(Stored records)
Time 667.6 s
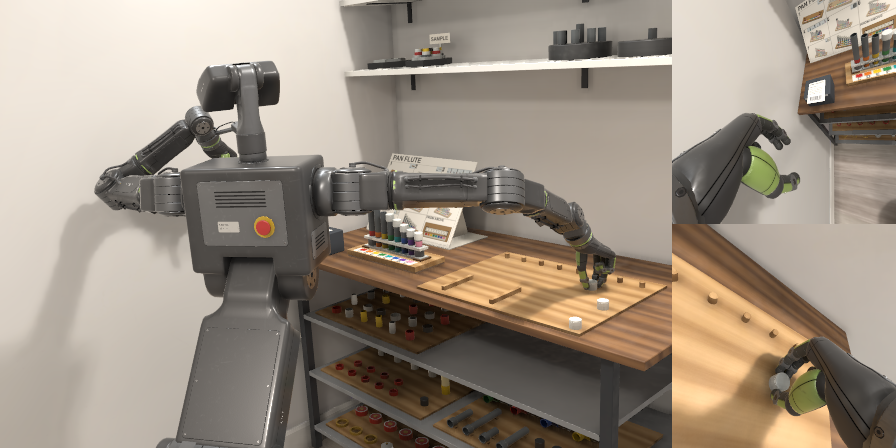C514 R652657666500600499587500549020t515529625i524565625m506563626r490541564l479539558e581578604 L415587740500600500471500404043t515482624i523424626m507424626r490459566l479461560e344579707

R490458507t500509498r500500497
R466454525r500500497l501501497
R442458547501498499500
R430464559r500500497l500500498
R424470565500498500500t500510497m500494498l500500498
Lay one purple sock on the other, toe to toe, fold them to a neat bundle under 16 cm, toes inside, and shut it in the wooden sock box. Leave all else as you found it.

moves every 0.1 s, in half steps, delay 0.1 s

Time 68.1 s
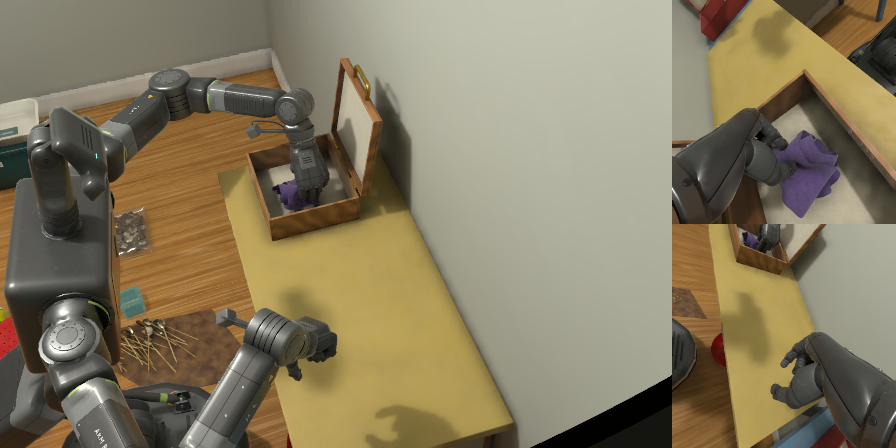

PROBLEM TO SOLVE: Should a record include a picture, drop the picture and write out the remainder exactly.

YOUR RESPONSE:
Time 667.6 s
C514 R652657666500600499587500549020t515529625i524565625m506563626r490541564l479539558e581578604 L415587740500600500471500404043t515482624i523424626m507424626r490459566l479461560e344579707

R490458507t500509498r500500497
R466454525r500500497l501501497
R442458547501498499500
R430464559r500500497l500500498
R424470565500498500500t500510497m500494498l500500498
Lay one purple sock on the other, toe to toe, fold them to a neat bundle under 16 cm, toes inside, and shut it in the wooden sock box. Leave all else as you found it.

moves every 0.1 s, in half steps, delay 0.1 s

Time 68.1 s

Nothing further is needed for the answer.